Impact of drone route geometry on information collection in wireless sensor networks

The recent technological evolution of drones along with the constantly growing maturity of its commercialization, has led to the emergence of novel drone-based applications within the field of wireless sensor networks for information collection purposes. In such settings, especially when deployed in outdoor environments with limited external control, energy consumption and robustness are challenging problems for the system's operation. In the present paper, a drone-assisted wireless sensor network is studied, the aim being to coordinate the routing of information (among the ground nodes and its propagation to the drone), investigating several drone trajectories or route shapes and examining their impact on information collection (the aim being to minimize transmissions and consequently, energy consumption).
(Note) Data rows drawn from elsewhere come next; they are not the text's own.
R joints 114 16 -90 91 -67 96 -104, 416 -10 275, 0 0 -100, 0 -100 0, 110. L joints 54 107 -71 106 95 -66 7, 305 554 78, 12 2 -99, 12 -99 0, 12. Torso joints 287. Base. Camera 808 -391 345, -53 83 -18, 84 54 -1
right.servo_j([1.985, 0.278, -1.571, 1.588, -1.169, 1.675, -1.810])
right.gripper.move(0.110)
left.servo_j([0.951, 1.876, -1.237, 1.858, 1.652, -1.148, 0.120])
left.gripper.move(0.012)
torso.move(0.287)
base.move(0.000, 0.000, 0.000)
The main contribution lies on the proposed algorithms that coordinate the communication between (terrestrial) sensor nodes and the drone that may follow different route shapes. It is shown through simulations using soft random geometric graphs that the number of transmitted messages for each drone route shape depends on the rotational symmetry around the center of each shape. An interesting result is that the higher the order of symmetry, the lower the number of transmitted messages for data collection. Contrary, for those cases that the order of symmetry is the same, even for different route shapes, similar number of messages is transmitted. In addition to the simulation results, an experimental demonstration, using spatial data from grit bin locations, further validates the proposed solution under real-world conditions, demonstrating the applicability of the proposed approach. (C) 2020 The Authors. Published by Elsevier B.V.